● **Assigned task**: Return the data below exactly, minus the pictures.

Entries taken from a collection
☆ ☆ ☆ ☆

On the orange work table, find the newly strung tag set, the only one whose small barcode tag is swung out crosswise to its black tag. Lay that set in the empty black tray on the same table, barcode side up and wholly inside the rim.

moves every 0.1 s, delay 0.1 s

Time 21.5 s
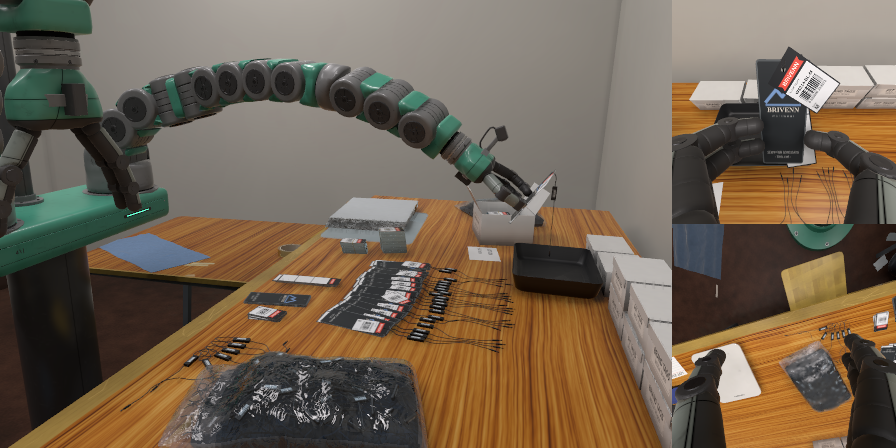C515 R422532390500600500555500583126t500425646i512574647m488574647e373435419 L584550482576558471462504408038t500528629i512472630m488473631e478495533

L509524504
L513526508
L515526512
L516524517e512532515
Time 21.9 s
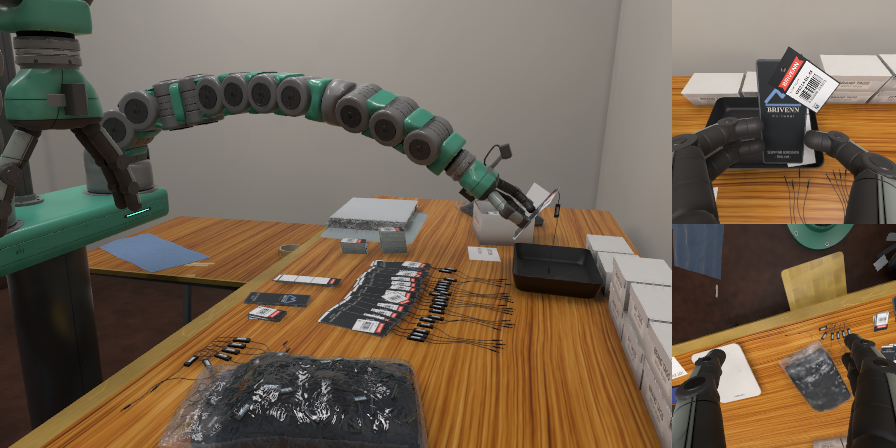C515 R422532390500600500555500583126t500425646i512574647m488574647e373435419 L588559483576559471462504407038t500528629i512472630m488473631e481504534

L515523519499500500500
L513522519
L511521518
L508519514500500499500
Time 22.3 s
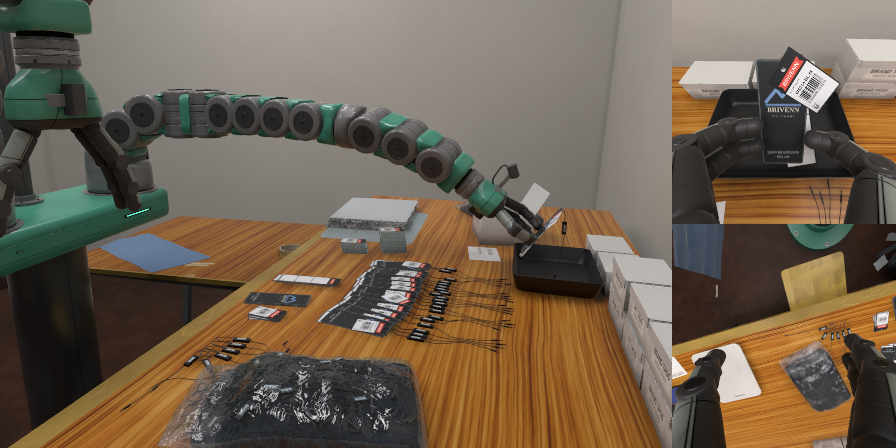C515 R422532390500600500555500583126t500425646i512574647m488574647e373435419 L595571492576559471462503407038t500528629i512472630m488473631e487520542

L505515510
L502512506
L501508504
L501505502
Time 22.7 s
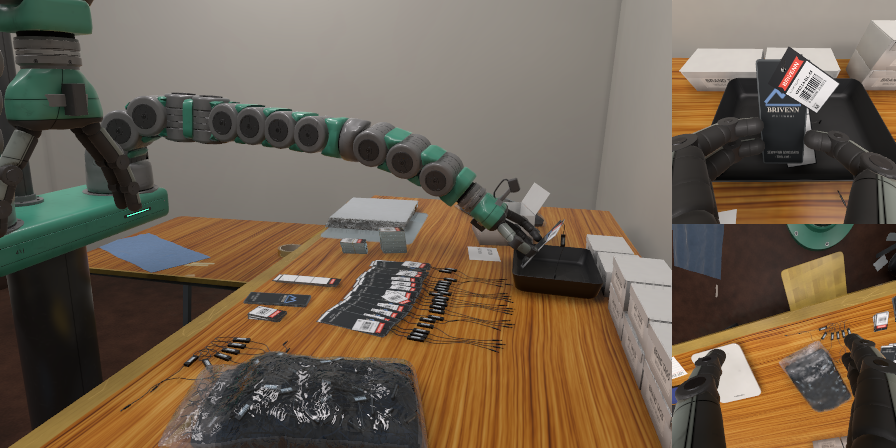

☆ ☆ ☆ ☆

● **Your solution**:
On the orange work table, find the newly strung tag set, the only one whose small barcode tag is swung out crosswise to its black tag. Lay that set in the empty black tray on the same table, barcode side up and wholly inside the rim.

moves every 0.1 s, delay 0.1 s

Time 21.5 s
C515 R422532390500600500555500583126t500425646i512574647m488574647e373435419 L584550482576558471462504408038t500528629i512472630m488473631e478495533

L509524504
L513526508
L515526512
L516524517e512532515
Time 21.9 s
C515 R422532390500600500555500583126t500425646i512574647m488574647e373435419 L588559483576559471462504407038t500528629i512472630m488473631e481504534

L515523519499500500500
L513522519
L511521518
L508519514500500499500
Time 22.3 s
C515 R422532390500600500555500583126t500425646i512574647m488574647e373435419 L595571492576559471462503407038t500528629i512472630m488473631e487520542

L505515510
L502512506
L501508504
L501505502
Time 22.7 s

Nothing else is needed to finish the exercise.